Et voici le secteur pavé souvent stratégique de Mons-en-Pévèle, agrémenté de quelques montées et descentes, plus quelques virages où il faut faire preuve de circonspection. On se souvient que Fabian Cancellara, maillot de champion de Suisse sur le dos, s'était envolé juste avant, sur un tronçon asphalté, sans lever le cul de la selle et dans une accélération qui avait alimenté une suspicion de moteur électrique bien planqué. Mystère. Mais voici que se profile une petite montée bien cassante où ce même Fabian a fait plus récemment un travers rendu célèbre par la prouesse technique de Peter Sagan sautant allègrement par-dessus « l'helvète on the ground »[1] et continuant tranquillement son chemin de l'autre côté. Curieusement, me voici dans ce secteur avec un anglophone revêtu du même maillot helvétique, mais il tient debout, celui-là.
[1] Allusion au Velvet Underground de Lou Reed et Andy Warhol
La suite est un peu plus facile jusqu'à Bouvines avec des secteurs moins longs tels que le Pont-Thibault, le Moulin de Vertain. Les hameaux et villages traversés sont parfois assez pittoresques sous le soleil : belles maisons de brique, des fleurs partout. Où est donc passé l'enfer ? Arrive Bouvines, lieu de bataille historique mais aujourd'hui ravito à 32 km de l'arrivée. Michel retrouve d'anciens potes de l'Oise et je me fais poser par l'assistance médicale sur les paumes des mains, un peu échauffées malgré les gants, des compresses de gaze fixées par du sparadrap tout autour, formule qui s'avérera efficace par la suite. Un autre participant a moins de chance : des énormes ampoules aux mains, je me demande comment il va finir...

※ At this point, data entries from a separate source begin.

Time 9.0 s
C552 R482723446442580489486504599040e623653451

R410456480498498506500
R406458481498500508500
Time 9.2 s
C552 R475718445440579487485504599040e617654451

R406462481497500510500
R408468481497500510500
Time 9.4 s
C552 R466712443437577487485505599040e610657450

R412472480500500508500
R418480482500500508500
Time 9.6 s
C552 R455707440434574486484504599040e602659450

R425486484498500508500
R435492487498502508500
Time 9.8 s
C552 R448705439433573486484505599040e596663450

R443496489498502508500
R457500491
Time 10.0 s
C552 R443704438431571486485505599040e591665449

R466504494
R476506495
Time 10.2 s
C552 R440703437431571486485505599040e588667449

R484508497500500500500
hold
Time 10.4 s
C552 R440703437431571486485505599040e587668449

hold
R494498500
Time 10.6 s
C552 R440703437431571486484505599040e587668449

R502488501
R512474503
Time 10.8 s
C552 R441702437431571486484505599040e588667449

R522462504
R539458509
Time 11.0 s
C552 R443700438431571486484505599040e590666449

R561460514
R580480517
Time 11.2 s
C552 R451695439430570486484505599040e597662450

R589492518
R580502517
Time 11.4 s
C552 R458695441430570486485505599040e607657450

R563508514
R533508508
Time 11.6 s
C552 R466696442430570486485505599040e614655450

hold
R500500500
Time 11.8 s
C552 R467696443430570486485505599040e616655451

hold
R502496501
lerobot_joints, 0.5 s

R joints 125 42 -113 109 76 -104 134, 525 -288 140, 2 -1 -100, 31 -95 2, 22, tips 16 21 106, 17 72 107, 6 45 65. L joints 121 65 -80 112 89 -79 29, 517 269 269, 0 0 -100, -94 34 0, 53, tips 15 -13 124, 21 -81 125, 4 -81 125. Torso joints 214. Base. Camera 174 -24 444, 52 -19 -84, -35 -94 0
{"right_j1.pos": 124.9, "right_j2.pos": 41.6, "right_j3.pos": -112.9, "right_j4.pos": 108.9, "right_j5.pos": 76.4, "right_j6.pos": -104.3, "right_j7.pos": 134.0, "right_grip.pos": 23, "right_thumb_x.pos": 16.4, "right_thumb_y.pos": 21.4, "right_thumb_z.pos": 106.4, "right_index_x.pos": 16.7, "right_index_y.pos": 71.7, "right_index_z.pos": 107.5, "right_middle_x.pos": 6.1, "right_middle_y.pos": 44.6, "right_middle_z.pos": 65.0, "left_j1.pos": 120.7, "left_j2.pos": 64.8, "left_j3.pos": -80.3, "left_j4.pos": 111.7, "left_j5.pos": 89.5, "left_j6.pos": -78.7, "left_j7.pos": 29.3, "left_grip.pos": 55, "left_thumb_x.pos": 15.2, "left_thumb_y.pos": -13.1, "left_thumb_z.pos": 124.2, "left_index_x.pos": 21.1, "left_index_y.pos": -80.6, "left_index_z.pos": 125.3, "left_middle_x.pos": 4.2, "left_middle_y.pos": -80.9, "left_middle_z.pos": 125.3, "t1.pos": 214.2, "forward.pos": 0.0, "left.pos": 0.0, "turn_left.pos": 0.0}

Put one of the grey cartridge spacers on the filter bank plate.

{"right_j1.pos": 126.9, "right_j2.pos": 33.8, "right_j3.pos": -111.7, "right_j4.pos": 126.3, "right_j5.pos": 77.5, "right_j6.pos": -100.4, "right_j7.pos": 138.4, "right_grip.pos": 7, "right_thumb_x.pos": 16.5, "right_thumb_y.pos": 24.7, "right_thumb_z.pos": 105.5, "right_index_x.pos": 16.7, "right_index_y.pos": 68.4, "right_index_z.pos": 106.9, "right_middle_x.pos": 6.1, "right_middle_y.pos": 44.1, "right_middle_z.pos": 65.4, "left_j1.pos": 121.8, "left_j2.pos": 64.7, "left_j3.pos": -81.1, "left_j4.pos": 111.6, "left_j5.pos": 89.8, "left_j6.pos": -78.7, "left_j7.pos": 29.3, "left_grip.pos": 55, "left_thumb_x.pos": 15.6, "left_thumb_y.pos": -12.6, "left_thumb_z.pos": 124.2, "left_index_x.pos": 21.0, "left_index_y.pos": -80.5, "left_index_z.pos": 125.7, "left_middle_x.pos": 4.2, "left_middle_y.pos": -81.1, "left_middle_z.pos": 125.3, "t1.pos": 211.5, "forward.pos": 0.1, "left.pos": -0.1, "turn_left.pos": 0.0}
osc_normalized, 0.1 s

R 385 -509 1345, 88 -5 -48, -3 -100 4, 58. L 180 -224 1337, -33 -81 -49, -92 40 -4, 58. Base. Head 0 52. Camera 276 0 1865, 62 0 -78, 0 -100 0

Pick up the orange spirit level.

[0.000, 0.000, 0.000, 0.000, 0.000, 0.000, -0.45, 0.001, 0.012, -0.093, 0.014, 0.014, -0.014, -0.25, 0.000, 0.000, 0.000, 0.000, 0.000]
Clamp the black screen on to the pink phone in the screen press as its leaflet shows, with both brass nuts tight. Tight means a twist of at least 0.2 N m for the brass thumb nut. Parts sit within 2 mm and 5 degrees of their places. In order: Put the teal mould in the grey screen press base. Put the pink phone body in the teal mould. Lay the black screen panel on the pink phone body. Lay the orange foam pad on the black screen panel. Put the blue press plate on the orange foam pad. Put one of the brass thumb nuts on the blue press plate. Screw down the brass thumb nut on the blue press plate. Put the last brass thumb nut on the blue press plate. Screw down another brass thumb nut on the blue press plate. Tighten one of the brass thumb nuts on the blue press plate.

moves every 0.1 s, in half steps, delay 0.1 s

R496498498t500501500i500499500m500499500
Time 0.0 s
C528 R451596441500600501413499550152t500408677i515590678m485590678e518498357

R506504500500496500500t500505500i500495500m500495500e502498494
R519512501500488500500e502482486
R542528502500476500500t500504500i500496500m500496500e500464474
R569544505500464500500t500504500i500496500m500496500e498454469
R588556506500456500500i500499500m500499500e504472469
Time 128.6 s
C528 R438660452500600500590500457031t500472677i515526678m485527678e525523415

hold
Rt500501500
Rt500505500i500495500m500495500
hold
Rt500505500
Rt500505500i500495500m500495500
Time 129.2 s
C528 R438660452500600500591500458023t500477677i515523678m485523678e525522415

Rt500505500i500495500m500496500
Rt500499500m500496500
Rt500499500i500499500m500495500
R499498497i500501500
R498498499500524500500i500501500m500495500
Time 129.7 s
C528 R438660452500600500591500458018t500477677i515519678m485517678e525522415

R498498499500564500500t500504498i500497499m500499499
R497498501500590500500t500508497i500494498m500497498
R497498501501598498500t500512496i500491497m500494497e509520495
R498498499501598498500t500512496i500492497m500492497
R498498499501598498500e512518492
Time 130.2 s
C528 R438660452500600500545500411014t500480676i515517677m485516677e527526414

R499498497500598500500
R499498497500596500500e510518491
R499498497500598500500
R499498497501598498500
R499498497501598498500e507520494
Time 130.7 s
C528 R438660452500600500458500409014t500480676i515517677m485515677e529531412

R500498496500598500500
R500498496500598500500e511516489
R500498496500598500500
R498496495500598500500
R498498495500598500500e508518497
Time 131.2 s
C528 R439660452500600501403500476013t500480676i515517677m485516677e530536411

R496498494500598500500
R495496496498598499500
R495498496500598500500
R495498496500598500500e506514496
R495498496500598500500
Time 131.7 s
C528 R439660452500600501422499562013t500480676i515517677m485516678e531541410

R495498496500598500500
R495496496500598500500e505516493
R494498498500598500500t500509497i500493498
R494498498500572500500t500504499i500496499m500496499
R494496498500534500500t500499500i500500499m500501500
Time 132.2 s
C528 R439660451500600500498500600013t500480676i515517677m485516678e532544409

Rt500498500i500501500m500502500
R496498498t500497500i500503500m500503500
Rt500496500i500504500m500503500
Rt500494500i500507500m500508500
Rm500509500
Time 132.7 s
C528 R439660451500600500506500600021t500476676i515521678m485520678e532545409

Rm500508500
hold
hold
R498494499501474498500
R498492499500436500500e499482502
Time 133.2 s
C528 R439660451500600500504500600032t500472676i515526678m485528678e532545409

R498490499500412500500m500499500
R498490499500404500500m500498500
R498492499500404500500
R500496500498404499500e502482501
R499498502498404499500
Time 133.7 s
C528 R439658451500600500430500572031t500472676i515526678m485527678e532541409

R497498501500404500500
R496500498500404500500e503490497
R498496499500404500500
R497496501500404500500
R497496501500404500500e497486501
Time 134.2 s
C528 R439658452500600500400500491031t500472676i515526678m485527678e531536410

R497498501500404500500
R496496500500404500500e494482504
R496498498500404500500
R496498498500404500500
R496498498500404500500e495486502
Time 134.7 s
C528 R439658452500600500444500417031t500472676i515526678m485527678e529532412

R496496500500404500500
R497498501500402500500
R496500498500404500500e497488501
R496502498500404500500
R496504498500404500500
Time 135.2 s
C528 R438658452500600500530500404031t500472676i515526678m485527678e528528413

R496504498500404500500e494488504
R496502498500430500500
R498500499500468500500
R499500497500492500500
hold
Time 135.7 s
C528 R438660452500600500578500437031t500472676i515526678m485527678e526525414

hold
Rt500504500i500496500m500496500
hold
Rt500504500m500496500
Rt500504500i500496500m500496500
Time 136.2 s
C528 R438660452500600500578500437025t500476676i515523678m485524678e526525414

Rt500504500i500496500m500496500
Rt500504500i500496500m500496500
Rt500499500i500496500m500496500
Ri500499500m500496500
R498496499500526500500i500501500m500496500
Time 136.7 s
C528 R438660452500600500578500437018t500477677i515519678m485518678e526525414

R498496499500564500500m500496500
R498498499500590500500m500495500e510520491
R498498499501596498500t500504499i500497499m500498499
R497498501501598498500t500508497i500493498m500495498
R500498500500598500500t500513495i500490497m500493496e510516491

A Cysoing, on entre dans la dernière portion stratégique de l'itinéraire : le pavé de la Vache Bleue (race locale), Bourghelles, Wannehain, et Camphin-en-Pévèle. Là démarre le sommet des pavés, l'oeuvre absolue, le champ de bataille héroïque : le secteur de l'Arbre. Haut du pavé hérissé comme le dos d'un stégosaure, bas-côtés défoncés ; accroche-toi le cycliste, la rédemption est au bout, le café de l'Arbre ! Finalement, on y arrive sans trop de mal et on serait presque déçu que les deux derniers secteurs restants soient nettement plus faciles. Enfin pas tant que cela pour le dernier à Hem, les nids de poule s'y disputant avec les pavés disjoints. Jusque là, on n'a eu aucun souci, ni physique, ni technique, zéro crevaison : vive les « gros » pneus gonflés à 4 bars, qui ne sont pas si pénibles que ça à emmener sur l'asphalte. Pas comme les gros pneus crantés sur les VTT de certains participants, peu efficaces en dehors des pavés...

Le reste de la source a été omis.